Plant invasions may profoundly affect ecosystem processes mediated by species interactions in the recipient communities. While many studies have investigated interactions between invasive plants and natural enemies, effects on decomposers have received less attention although decomposition is an important component of biogeochemical cycles. Invasive plants may affect decomposition in different ways: First, they frequently possess acquisitive traits that do not only enable fast growth but are also known to facilitate decomposition. Second, many invasive plants also contain novel secondary compounds with antibiotic effects which may in turn decelerate decomposition rate. Based on the relatively small number of published case studies, it is still impossible to conclude whether there are consistent and predictable effects of plant invasions on ecosystems via decomposition. Therefore, we compared decomposition rate, functional traits and palatability of leaf litter of 13 woody species native to central Europe, and 13 exotic woody species. The experiments included a phylogenetically controlled subset of native and exotic congeners, but also exotics without native relatives. This allowed us to test the hypothesis that decomposition of exotic leaf litter is, on average, lower than that of native litter, thereby disentangling ecological effects from effects of phylogenetic relatedness.
Results/Conclusions
We conducted a decomposition experiment using litter bags of two mesh sizes to separate the effect of invertebrates from microbial effects, and included three populations of each species to account for intraspecific variation. First-order exponential decomposition rate varied substantially between species and populations, but in contrast to our hypothesis, we found no consistent difference between exotic and native leaf litter.
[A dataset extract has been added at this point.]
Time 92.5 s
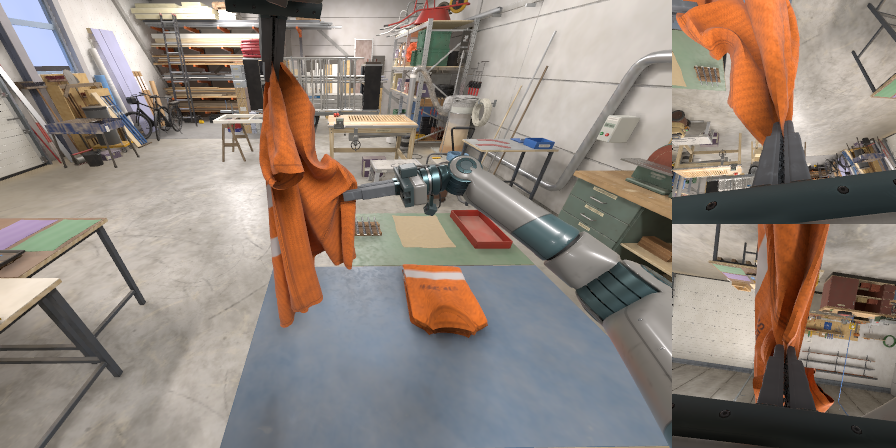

This was neither the case when comparing all species, nor in the phylogenetically controlled comparison, nor when exotics without native relatives were considered. Decomposition of exotic and native litter was not differentially affected by mesh size, i.e. by presence or absence of invertebrates. None of the litter functional traits measured differed consistently between exotic and native species. Decomposition rate was strongly dependent on interactions between functional traits, but there was no difference between exotic and native species in these relationships. Feeding experiments with woodlice revealed a close correlation between their relative growth rate and leaf C/N ratio as well as decomposition rate, but again showed no difference between exotic and native leaf litter. We thus conclude that the influence of plant invasions on litter decomposition and matter cycling is governed by idiosyncratic effects, i.e. it depends on what particular species invades a native ecosystem.